When estimating genetic correlations, LDAK will allow for multiplicative inflation of test statistics, as we found this guards against misspecification of the Heritability Model (see here for a demonstration). To turn this off, use --genomic-control NO, while to instead allow for additive inflation, use --intercept YES.
_ _ _ _ _ _ _ _ _ _ _ _ _ _ _ _ _ _ _ _ _ _ _ _
The main output file is <outfile>.cors. This reports first estimates of SNP heritability for each trait, then the estimated SNP coheritability between the two traits, then the estimated genetic correlation. Next it provides estimates of the inflation of test statistic (assuming the analysis allowed either for multiplicative or additive inflation). Finally, it provides an estimate of the overlap. This is the first term in the expression for E[ZAj,ZBj] (see the section "Estimating genetic correlation" in the Online Methods of our paper), and is the product of the phenotypic correlation between the two traits and the fraction of samples common to the two studies. Therefore, if the two studies are independent, we expect the overlap to be zero (but note that deviation from zero can reflect not only sample overlap, but also misspecification of the heritability model).
_ _ _ _ _ _ _ _ _ _ _ _ _ _ _ _ _ _ _ _ _ _ _ _ _ _ _ _ _ _ _ _ _ _ _ _ _ _ _ _ _ _ _ _ _ _
Example:
Here we use the binary PLINK files human.bed, human.bim and human.fam, and the phenotypes quant.pheno and quant2.pheno from the Test Datasets, as well as the tagging file LDAK-Thin.tagging created in the example for Calculate Taggings.

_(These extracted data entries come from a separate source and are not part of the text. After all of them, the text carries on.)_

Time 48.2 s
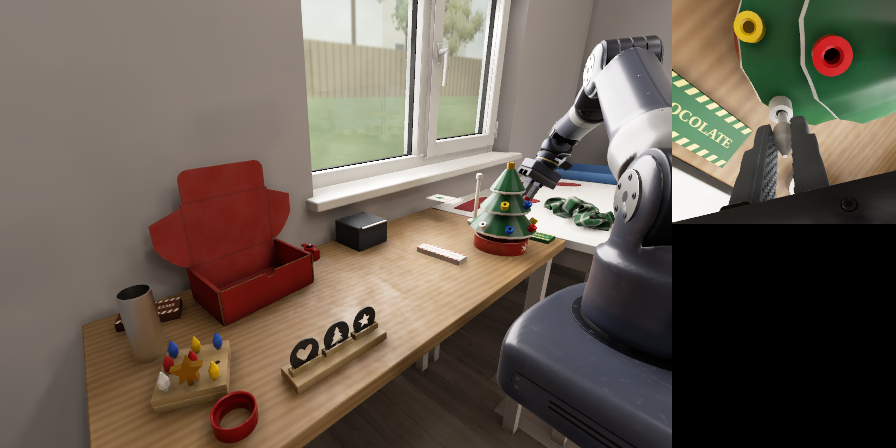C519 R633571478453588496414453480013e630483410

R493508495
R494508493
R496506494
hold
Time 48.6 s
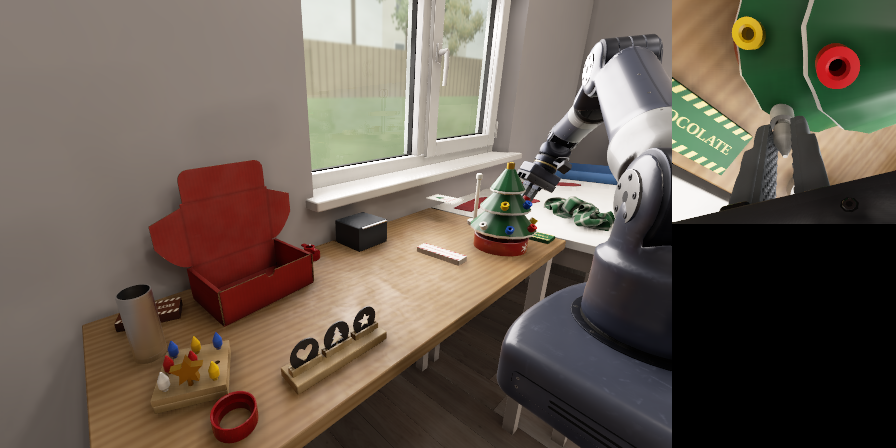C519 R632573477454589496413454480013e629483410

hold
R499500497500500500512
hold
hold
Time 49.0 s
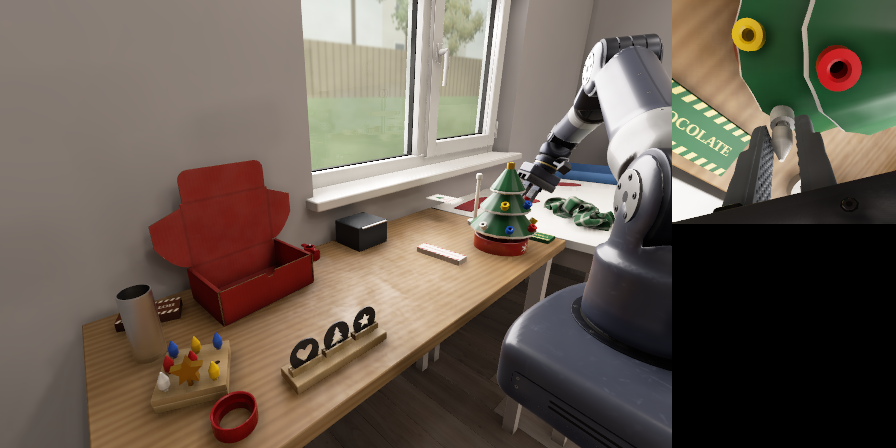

In order to estimate genetic correlation we require two sets of summary statistics (i.e., the results from regressing the phenotype on each SNP individually). We can obtain these by running
./ldak.out --linear quant --bfile human --pheno quant.pheno
./ldak.out --linear quant2 --bfile human --pheno quant2.pheno
The summary statistics are saved in quant.summaries and quant2.summaries (already in the format required by SumHer). For more details on this command, see Single-Predictor Analysis.
_ _ _ _ _ _ _ _ _ _ _ _ _ _ _ _ _ _ _ _ _ _ _ _
The estimate of genetic correlation is obtained by regressing the two sets of summary statistics on the tagging file. We recommend using the tagging file created assuming the LDAK-Thin Model
./ldak.out --sum-cors gencor --summary quant.summaries --summary2 quant2.summaries --tagfile LDAK-Thin.tagging --allow-ambiguous YES
Here, we added --allow-ambiguous YES, so that LDAK does not exclude SNPs with alleles A & T or C & G (the summary statistics for the two traits were obtained from the same data, so we know that the strands must be consistent). LDAK warns us there are large-effect loci. Usually, we should follow its advice and add --cutoff 0.01, in order to exclude SNPs that individually explain at least 1% of phenotypic variance for either of the traits (we have not done so here, but only because this is a toy example).
The main results are stored in gencor.cors. This says that the estimated SNP heritabilities are 0.06 (SD 0.20) and 0.09 (SD 0.20), the estimated SNP coheritability between the two traits is 0.09 (SD 0.19), and the estimated genetic correlation is 1.33 (the SD is nan, reflecting that this is a toy example with very small sample size and few SNPs). The file gencor.cors.full divides these estimates into categories, however, this is not relevant here, because the LDAK-Thin Model only uses one category.